Лулу узнала, что Оскар – непьющий кровь вампир. Оказалось, что он просто на дух не переносил кровь человекоподобных. Он пил кровь животных типа белок, кроликов и птиц, а его любимым лакомством была мунинга – растение, по трахеям ксилемы которой вместо сока текла жидкость, по химическому составу напоминавшая плазму крови. Помня уроки Асана Басама, Лулу понимала, к чему была необходимость в таком заменителе.
А ещё его дядя – сам граф Дракула. Вот он-то действительно имел устрашающий облик и не одобрял дружбу Оскара со смертными, приятелей из числа которых у Оскара было более, чем предостаточно.
Его сестра Готика – тоже урождённый вампир. А вот сам Оскар ещё сто тридцать семь лет назад был оборотнем, несмотря на все вышеперечисленные факты. И поэтому он до сих пор иногда остро реагировал на Луну в полной фазе. Как же так вышло? Вот что он сам о себе рассказал.
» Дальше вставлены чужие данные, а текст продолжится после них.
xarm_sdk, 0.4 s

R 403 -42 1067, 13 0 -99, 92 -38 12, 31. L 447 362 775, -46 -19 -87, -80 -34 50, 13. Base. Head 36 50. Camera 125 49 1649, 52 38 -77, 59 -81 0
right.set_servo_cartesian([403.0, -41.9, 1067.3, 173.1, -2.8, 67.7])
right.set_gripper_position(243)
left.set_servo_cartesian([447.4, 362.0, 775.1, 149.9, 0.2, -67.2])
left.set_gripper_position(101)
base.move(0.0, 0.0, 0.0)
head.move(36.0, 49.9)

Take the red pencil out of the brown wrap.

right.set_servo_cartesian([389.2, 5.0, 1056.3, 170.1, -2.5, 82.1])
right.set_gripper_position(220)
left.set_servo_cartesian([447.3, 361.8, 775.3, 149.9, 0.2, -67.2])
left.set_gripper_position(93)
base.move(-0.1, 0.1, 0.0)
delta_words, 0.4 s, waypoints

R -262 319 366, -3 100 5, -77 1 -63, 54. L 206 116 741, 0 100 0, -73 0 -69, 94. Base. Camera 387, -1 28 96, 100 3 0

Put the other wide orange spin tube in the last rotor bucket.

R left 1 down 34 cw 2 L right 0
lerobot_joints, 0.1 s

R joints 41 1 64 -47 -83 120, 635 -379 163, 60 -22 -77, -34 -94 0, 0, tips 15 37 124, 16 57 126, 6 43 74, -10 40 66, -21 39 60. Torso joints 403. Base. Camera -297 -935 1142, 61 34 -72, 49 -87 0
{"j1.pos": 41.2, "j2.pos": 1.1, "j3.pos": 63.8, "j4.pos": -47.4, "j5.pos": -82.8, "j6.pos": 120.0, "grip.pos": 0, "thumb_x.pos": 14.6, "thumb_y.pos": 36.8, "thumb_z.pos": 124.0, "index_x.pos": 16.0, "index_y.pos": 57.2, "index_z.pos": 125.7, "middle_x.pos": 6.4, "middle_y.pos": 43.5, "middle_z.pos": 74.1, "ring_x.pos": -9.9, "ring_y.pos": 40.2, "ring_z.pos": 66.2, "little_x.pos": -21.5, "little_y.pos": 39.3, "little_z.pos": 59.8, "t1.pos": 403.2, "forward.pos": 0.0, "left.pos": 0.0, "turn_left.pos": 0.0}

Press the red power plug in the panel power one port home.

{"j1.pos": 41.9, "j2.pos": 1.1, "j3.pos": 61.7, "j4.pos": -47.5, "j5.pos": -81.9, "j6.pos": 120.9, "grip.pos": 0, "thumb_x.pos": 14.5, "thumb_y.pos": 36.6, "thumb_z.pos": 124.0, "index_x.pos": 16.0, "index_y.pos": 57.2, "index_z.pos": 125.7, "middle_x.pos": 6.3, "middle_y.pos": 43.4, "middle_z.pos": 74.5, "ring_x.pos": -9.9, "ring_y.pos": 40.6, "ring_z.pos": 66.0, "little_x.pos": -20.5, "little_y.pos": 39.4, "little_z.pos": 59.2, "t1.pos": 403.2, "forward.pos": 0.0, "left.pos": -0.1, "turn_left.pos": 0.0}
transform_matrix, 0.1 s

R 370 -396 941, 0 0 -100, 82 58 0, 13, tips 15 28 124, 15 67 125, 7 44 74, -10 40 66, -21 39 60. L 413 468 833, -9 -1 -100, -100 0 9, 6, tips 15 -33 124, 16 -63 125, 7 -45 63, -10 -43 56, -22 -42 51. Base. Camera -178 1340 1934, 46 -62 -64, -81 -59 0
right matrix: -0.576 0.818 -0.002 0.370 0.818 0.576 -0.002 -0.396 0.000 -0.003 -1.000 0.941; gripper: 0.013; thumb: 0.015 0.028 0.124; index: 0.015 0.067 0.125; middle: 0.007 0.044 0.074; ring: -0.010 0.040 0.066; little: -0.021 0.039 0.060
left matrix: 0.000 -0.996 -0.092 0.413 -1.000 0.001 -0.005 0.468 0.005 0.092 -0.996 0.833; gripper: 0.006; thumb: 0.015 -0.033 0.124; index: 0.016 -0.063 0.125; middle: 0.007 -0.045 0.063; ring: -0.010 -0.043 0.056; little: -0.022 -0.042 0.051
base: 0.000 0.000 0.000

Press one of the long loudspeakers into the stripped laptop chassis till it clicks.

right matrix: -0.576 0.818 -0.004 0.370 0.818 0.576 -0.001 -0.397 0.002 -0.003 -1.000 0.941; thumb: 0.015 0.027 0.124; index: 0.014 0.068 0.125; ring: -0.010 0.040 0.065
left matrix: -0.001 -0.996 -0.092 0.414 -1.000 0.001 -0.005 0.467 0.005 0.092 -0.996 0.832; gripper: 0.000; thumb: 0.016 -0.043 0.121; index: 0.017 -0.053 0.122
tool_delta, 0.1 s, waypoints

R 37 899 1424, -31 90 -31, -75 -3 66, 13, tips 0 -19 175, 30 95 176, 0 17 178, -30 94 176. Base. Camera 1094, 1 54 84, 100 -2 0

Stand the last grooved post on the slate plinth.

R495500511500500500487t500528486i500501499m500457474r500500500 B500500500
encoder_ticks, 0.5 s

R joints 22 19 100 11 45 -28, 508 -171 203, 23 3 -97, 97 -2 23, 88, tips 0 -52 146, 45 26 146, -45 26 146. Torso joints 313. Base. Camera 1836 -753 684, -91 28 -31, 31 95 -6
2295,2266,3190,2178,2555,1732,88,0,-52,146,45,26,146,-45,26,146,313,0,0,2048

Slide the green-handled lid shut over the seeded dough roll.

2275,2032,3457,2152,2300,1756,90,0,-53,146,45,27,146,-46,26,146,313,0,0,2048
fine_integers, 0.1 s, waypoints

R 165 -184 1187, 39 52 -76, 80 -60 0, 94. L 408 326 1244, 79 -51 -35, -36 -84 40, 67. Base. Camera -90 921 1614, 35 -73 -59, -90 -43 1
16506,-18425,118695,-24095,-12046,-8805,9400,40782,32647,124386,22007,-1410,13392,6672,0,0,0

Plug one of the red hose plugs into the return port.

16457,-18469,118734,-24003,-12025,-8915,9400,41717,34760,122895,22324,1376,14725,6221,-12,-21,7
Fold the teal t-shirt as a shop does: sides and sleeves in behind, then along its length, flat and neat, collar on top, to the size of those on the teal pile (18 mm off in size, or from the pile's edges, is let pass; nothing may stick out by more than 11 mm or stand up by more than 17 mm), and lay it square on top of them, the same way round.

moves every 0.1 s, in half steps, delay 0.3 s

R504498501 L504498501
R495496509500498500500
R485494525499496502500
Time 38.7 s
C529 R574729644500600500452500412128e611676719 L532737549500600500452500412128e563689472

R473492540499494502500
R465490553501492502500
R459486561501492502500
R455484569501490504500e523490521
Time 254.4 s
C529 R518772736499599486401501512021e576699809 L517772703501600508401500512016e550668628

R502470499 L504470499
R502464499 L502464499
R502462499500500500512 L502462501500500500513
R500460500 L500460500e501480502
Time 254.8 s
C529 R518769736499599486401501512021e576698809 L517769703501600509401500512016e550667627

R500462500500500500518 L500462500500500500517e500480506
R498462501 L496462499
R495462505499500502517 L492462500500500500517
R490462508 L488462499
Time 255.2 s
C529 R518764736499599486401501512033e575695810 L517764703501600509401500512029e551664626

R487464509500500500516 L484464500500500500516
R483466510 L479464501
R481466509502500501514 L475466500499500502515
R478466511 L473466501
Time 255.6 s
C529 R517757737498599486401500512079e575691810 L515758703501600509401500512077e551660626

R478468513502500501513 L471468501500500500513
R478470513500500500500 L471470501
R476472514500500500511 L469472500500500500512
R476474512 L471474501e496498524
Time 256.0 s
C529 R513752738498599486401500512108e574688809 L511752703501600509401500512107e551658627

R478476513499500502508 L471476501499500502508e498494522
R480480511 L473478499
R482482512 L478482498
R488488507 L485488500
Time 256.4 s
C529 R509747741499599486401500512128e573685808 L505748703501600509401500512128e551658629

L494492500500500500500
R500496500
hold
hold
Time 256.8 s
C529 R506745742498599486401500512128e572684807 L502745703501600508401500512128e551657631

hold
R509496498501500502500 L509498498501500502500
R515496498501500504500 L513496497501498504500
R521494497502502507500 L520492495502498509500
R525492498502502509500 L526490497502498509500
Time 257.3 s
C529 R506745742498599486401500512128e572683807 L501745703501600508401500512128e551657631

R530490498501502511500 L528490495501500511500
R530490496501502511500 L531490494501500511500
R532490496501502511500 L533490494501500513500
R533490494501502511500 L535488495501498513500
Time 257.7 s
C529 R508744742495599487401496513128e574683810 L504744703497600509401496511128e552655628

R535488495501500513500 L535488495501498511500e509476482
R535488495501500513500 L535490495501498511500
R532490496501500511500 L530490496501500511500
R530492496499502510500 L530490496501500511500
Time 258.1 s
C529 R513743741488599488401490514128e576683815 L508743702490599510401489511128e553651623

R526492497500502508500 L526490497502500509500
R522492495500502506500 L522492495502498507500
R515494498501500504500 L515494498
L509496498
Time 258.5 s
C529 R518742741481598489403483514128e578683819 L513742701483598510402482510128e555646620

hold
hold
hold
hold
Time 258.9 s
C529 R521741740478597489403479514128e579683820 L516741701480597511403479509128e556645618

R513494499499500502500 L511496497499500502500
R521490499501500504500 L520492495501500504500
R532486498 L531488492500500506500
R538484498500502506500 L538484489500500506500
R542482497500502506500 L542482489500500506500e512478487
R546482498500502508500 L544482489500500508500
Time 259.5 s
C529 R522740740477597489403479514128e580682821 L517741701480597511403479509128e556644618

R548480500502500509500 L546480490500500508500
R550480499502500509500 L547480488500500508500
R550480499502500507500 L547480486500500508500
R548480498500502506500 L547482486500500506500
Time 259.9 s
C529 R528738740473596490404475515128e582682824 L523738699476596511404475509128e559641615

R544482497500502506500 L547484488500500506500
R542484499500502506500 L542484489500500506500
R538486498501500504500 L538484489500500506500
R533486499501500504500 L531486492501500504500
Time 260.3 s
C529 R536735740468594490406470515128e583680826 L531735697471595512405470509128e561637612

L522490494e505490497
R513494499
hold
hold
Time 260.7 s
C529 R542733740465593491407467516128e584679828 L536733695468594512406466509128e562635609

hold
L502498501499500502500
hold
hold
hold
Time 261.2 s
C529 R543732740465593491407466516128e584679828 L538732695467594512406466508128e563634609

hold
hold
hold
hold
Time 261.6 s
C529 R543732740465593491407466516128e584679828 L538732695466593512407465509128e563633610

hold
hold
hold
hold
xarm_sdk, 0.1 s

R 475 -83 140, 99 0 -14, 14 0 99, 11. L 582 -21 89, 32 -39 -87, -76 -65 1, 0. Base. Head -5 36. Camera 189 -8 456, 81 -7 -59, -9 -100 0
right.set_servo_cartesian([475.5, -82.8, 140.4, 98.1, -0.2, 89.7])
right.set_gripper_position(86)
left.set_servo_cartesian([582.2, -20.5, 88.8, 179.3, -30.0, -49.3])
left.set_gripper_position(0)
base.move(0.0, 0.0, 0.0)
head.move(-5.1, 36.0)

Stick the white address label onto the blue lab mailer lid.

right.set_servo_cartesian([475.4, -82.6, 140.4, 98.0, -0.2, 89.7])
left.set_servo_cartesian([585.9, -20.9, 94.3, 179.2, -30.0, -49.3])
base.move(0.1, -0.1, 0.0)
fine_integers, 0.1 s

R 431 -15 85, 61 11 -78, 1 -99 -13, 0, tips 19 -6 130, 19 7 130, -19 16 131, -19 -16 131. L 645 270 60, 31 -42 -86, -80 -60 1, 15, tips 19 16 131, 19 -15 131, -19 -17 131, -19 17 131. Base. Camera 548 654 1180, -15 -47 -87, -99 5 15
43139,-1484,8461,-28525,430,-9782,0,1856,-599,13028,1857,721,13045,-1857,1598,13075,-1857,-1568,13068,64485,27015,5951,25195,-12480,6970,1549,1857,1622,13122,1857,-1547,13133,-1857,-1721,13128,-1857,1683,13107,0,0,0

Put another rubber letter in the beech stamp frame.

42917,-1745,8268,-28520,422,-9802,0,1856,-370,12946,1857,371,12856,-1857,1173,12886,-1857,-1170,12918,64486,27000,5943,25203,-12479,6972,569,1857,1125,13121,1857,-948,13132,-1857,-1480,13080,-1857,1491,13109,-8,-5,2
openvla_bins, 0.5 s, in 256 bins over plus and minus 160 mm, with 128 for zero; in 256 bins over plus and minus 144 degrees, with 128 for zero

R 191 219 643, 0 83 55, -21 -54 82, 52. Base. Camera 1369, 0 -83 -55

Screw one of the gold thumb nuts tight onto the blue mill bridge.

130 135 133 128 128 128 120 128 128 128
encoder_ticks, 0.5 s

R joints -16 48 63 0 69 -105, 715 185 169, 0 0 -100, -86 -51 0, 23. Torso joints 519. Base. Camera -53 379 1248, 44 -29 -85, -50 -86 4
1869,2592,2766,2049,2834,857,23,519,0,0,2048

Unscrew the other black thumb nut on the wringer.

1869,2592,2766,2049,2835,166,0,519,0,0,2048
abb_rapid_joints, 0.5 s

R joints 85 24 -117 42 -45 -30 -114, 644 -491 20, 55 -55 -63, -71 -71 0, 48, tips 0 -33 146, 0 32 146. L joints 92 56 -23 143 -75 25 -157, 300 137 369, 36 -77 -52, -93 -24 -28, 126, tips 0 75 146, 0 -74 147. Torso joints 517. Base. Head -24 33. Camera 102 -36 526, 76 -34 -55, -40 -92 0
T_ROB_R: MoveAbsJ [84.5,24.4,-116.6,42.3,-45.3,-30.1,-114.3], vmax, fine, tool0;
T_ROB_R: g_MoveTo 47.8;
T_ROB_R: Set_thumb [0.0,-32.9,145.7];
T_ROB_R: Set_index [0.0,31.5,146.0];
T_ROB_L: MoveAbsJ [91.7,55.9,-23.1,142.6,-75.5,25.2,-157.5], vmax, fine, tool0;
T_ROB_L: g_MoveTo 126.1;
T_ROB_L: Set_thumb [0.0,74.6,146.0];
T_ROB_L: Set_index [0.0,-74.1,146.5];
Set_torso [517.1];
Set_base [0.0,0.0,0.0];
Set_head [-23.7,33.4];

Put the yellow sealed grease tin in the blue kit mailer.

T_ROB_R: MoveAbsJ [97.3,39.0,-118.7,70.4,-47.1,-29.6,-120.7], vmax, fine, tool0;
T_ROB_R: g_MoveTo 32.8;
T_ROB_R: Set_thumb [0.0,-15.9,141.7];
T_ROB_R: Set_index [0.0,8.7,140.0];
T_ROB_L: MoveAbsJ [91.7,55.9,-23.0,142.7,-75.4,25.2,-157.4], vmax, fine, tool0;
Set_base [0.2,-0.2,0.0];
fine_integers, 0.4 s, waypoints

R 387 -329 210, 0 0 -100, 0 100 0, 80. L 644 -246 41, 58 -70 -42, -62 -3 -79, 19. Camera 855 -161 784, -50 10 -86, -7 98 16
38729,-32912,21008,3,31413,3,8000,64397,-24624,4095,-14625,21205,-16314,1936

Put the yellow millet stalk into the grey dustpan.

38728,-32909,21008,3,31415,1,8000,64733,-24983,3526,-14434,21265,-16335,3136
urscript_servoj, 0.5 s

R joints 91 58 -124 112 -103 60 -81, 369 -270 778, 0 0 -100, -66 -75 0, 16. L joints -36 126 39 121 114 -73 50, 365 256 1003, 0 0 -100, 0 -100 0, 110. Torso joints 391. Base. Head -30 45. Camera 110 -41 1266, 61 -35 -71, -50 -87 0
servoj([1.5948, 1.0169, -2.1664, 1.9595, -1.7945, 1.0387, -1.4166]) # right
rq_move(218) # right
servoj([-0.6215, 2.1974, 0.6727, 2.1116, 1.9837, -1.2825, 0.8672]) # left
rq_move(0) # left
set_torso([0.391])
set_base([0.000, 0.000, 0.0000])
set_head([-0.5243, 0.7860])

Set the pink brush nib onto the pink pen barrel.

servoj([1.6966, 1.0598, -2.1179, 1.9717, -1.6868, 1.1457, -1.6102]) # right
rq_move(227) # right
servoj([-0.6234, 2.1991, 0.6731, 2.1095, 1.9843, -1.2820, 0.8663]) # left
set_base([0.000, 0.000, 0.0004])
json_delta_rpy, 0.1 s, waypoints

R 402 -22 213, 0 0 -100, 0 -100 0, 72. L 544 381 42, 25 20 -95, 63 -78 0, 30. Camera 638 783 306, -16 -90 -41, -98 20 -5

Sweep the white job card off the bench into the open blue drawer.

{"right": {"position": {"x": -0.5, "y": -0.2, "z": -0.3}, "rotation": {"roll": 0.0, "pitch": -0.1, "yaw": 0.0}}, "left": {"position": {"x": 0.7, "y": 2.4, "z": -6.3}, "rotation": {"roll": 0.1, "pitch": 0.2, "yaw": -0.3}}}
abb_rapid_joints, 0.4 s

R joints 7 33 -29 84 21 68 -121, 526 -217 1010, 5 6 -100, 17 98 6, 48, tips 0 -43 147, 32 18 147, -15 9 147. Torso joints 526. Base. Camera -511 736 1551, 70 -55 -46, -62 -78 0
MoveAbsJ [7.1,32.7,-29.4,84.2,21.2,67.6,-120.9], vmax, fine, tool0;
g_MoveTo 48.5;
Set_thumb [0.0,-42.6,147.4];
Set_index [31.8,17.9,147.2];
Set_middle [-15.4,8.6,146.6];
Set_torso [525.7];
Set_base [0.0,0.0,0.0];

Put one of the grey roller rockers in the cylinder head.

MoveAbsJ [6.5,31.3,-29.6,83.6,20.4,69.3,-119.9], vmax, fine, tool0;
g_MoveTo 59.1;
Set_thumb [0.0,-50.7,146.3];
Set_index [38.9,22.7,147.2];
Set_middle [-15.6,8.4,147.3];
Я родился от смешанного брака вампира и оборотня в 1863 году. Даже сейчас такой союз может удивить простого обывателя. Что уж говорить про девятнадцатый век. А если ещё и учесть, что оба они были мигрантами из стран Европы: папа – из Шотландии, а мама – из Румынии, то это вообще удивительно: как вышло так, что они встретились в нужное время в Андеадлинге, и у них родилось двое детей: я и моя сестра Готика.
В те времена вампиров не любили. Мой отец был простым часовщиком, имел свой небольшой магазинчик, на цокольном этаже которого мы жили. И когда спустя целых пятьдесят лет жители Старого Андеадлинга заподозрили, что он женат на вампирше, против моей матушки начались гонения. Да, прям такие натуральные, какие рисуют в фильмах: с вилами и факелами. Я не запомнил этого события, но однажды наш магазин-дом просто подожгли, и мама погибла. Тогда мне было несколько месяцев от роду, а Готике – пятьдесят лет. Она запомнила это время лучше, но со мной не делится деталями, чтобы «не травмировать психику».
Мы вынуждены были перебраться в другой район Старого Андеадлинга, тот, который поближе к Арене. Да, тот самый, который нынче именуется Мёртвым кварталом. Там мы открыли новый магазин, и папа снова начал мастерить часы, как ни в чём не бывало. От мамы осталась лишь небольшая фотография в медальоне, который я всегда ношу с собой. В одной створке его – папа, а в другой мама.
Так мы и жили. Готика пряталась целый день в доме, на втором этаже, который был больше похож на чердак. Она медленно взрослела, и когда я пошёл в школу, она напоминала по развитию едва ли семилетнюю девочку. Но я её всё равно любил. И сейчас люблю. Мы часто играли. На чердаке находилась огромная куча вещей, которые мы напяливали на себя, и представляли, что это театральное представление.
Школа, в которую я ходил – максимально деревенская. Там изучались только самые необходимые навыки и не больше. Возможно, потому что даже сами учителя многого не знали. То, что я был оборотнем, некоторых одноклассников пугало. Но так как я вёл себя довольно прилично, то конфликтов не возникало. У меня даже имелись друзья.
Прелинг, кстати, тогда ещё никакой не устраивали, если тебя это очень интересует. Потому что оборотней, населяющих Андеадлинг в те времена, было так мало, что они даже не смогли бы образовать полноценную стаю. Моим вожаком был отец. Он учил меня охотиться, ориентироваться по Луне и звёздам, контролировать свою волчью форму в обычное время. Это были незабываемые уроки.
Словом, я жил, и моя жизнь ничем не отличалась от жизни Андеадлингского подростка в девятнадцатом веке. И, как это водится, в возрасте четырнадцати лет, я впервые влюбился. Её звали Ангелина. Она была просто волшебной. Но, она входила в число тех, кого пугало то, что я оборотень. Она-то была человеком. Я пытался добиться её всеми способами: дарил подарки, писал стихи, сколотил из сосны гитару и сочинил для неё балладу, звал её во всевозможные красивые уголки Безмолвного леса. Но, как это водится, я ей был не по нраву. В конечном итоге она выбрала какого-то деревенщину Маврикия и ходила с ним везде. А я оставил эти бесплодные попытки до поры до времени, хоть и продолжал тайно вздыхать по ней и провожать глазами каждый раз, когда видел.